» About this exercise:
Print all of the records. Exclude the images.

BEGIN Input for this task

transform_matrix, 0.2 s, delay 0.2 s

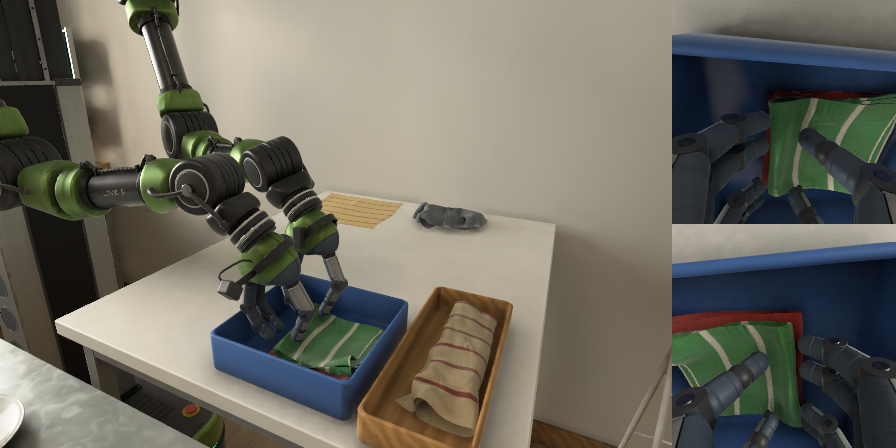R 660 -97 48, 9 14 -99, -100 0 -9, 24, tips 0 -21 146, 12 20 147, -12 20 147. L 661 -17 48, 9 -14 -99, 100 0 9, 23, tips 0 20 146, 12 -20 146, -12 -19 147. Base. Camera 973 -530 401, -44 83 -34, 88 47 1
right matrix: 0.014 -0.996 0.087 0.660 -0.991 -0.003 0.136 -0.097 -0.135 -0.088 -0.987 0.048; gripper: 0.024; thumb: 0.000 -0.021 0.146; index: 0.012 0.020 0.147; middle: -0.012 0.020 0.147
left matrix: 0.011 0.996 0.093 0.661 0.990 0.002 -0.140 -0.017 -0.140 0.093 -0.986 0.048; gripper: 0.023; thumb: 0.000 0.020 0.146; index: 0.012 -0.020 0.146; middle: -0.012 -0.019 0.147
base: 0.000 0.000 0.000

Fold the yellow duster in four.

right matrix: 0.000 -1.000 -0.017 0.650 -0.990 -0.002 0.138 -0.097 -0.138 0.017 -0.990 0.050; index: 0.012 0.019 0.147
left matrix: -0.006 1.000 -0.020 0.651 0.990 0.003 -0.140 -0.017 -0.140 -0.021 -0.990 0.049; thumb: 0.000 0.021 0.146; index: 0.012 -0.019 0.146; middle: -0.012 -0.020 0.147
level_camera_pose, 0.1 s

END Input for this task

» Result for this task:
transform_matrix, 0.2 s, delay 0.2 s

R 660 -97 48, 9 14 -99, -100 0 -9, 24, tips 0 -21 146, 12 20 147, -12 20 147. L 661 -17 48, 9 -14 -99, 100 0 9, 23, tips 0 20 146, 12 -20 146, -12 -19 147. Base. Camera 973 -530 401, -44 83 -34, 88 47 1
right matrix: 0.014 -0.996 0.087 0.660 -0.991 -0.003 0.136 -0.097 -0.135 -0.088 -0.987 0.048; gripper: 0.024; thumb: 0.000 -0.021 0.146; index: 0.012 0.020 0.147; middle: -0.012 0.020 0.147
left matrix: 0.011 0.996 0.093 0.661 0.990 0.002 -0.140 -0.017 -0.140 0.093 -0.986 0.048; gripper: 0.023; thumb: 0.000 0.020 0.146; index: 0.012 -0.020 0.146; middle: -0.012 -0.019 0.147
base: 0.000 0.000 0.000

Fold the yellow duster in four.

right matrix: 0.000 -1.000 -0.017 0.650 -0.990 -0.002 0.138 -0.097 -0.138 0.017 -0.990 0.050; index: 0.012 0.019 0.147
left matrix: -0.006 1.000 -0.020 0.651 0.990 0.003 -0.140 -0.017 -0.140 -0.021 -0.990 0.049; thumb: 0.000 0.021 0.146; index: 0.012 -0.019 0.146; middle: -0.012 -0.020 0.147
level_camera_pose, 0.1 s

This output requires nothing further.